実は教員を辞めようと決めた時、最初は転職を考えていました。転職へ向けて、FPや宅建などの資格取得のためにYouTubeを使って独学していた時に、有料自習室で起業しようと思いつきました。理由としては3点が挙げられます。

まず、自分自身が家以外の勉強場所が欲しかったことです。Wi-Fiがあって集中できる環境が必要でした。2点目は、自分の担任していたクラスの中には塾や予備校へ通う生徒も多く、「自習室を使いたいから通っている」生徒が多数いたことです。3点目は、スタディサプリをはじめ、安価かつ高品質な映像授業の教材が出てきたことにより、塾以外の選択肢を多くの高校生が持てたことです。19年間教員として勤めてきた中で、進路指導や学習指導の経験を活かせること、また学習するための場所が今後重要視されるだろうという予測から起業しました。

―なるほど。長年教員をされてきたからこそ、生徒の観察から需要を読み解くことができたのですね。サービスの強みはなんですか?

川合学校や塾にはない設備と、学習意欲が高い高校生たちから生まれる空気感です。

高校生にはもったいないと言われそうな高機能チェアや、PTA全国協議会推薦品のUSB付電気スタンド、ドリンクサーバーや休憩室、仮眠スペースを設置しました。メリハリをつけた学習が長時間できる環境を用意できるよう、意識しました。塾や予備校と違って授業が無いため、来る義務がありません。よって、勉強したい高校生しかおらず、適度な緊張感があるために自然と学習時間が伸びています。

高校の現場や、大学入試について理解がある自分が運営していることも強みだと思っています。

「有料自習室で勉強」というコンセプトを広めるのが大変だった

―起業する上で、一番大変だったことは何でしょうか?

川合:集客ですね。見学体験していただくまでが大変でした。有料自習室で受験勉強をするという考え方は今まではないものだったので、まず認知されるまでにハードルがありましたね。

―確かに新しい事業は、その必要性を感じてもらうまでに一定の時間がかかりそうですね。そのハードルをどう乗り越えましたか?

川合:いろいろな方法を試しました。ホームページ作成、チラシやビラ配り、リスティング広告、市の広報誌掲載、新聞広告掲載、駅看板設置、野立て看板設置などを行い、少しずつ認知度が上がってきました。
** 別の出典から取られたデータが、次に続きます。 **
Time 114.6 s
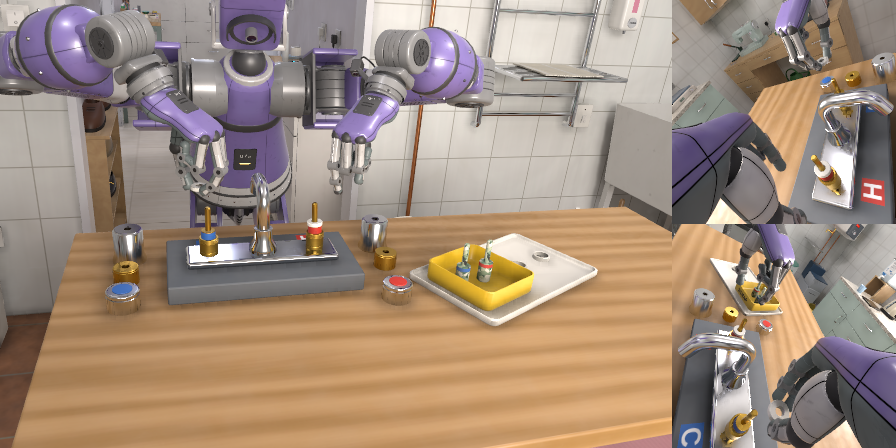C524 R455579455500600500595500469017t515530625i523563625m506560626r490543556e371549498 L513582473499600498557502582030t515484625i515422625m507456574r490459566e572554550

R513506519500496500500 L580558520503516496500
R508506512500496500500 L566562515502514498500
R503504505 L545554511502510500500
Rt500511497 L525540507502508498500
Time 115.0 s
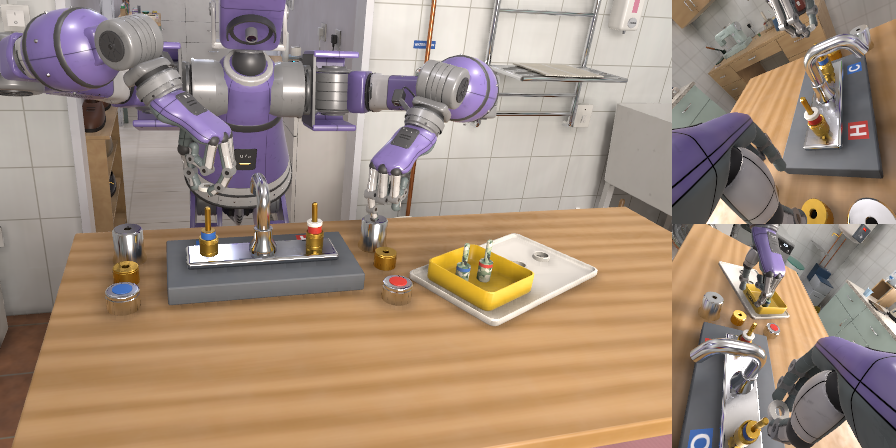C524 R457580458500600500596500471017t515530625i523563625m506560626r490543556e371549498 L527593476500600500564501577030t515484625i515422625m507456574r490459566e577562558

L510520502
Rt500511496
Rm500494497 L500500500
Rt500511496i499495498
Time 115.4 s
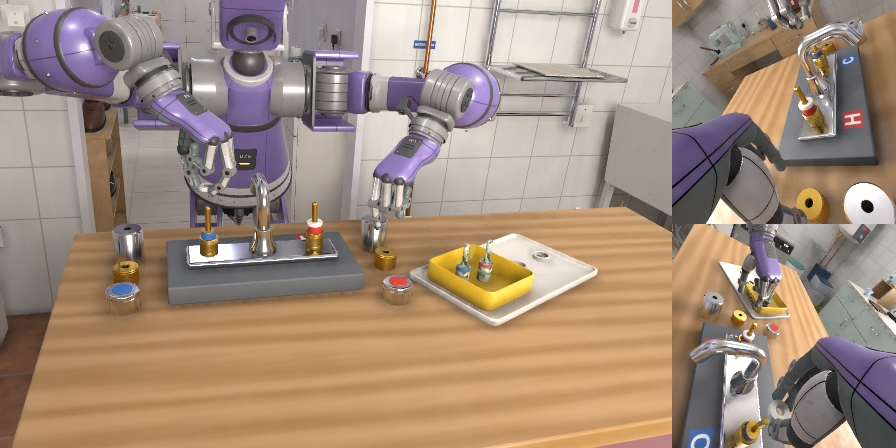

その後、友人の紹介にも恵まれて、少しずつ会員が増えてきたような経緯です。

―こういったサービスにおける口コミは力がありそうですね。無人化という観点で行っている取り組みはありますか?

川合NFCカードによる入退室管理、顔認証入退室管理システム、ネットによる相談予約の3点です。やはり自動化できる部分は自動化すると人手がかからずラクですし、これからもこういったテクノロジーは積極的に使っていきたいですね。一方で、悩んだときにいつでもそこにいる人間に相談できる安心感は大事にしたいので、入退室時には、生徒の皆さんに声掛けをして相談しやすい雰囲気を作るようにしています。

―物件探しではどういう点にこだわりましたか?

川合①高校と駅との間の高校生の通学路を意識、②駅の近く、③駐輪場が確保できること(多くの高校生が自転車通学のため)、④専有面積が広い、の4点です。やはり事業の内容的に、立地や使い勝手、また充分な席数の確保が重要だと感じたので、この4点を意識しました。

―公的な融資や補助金、支援で使ったものはありましたか?

川合:「地域創生起業支援金」、「浜松市空店舗利活用補助金」、「浜松市3密対策事業者支援事業費補助金」、「小規模事業者持続化補助金」、「小規模企業経営力向上事業費補助金」の5つを使用しました。こういった補助金、支援金についてはマメに情報収集していましたね。

ーさまざまな補助金を上手に活用されたのですね。創業手帳は読みましたか?感想はいかがでしょうか。

川合:届いて一気に読みました。もっと早く申し込んでいればと思いましたが、1年運営してきたからこそ理解できる内容も多いと感じました。

今は個人事業主ですが、軌道に乗り法人化を検討する際には、とても役立ちそうな内容です!

ー資金調達で大変だったことはありますか?

川合:貯金と退職金で初期投資を行ったので、資金調達はしていません。ランニングコストを収入が超えるまでの不安感は強かったです。

「元教員」の経験が生きる自習室経営

ー元教員の強みはありますか?

川合「受験生がどの時期にどんなことで悩むのか」を経験的に理解しているのは大きいと思います。また、子供を預ける保護者にとっても安心材料になっているのではないかと思います。開室当初は自分の名前や顔を出さずに会員募集をしていたのですが、入会者の中に、誰が運営しているかをfacebookで調べ、私の出身大学が志望校だったのが決め手で見学に来たと言われた方がいました。それから顔や経歴をオープンにしました。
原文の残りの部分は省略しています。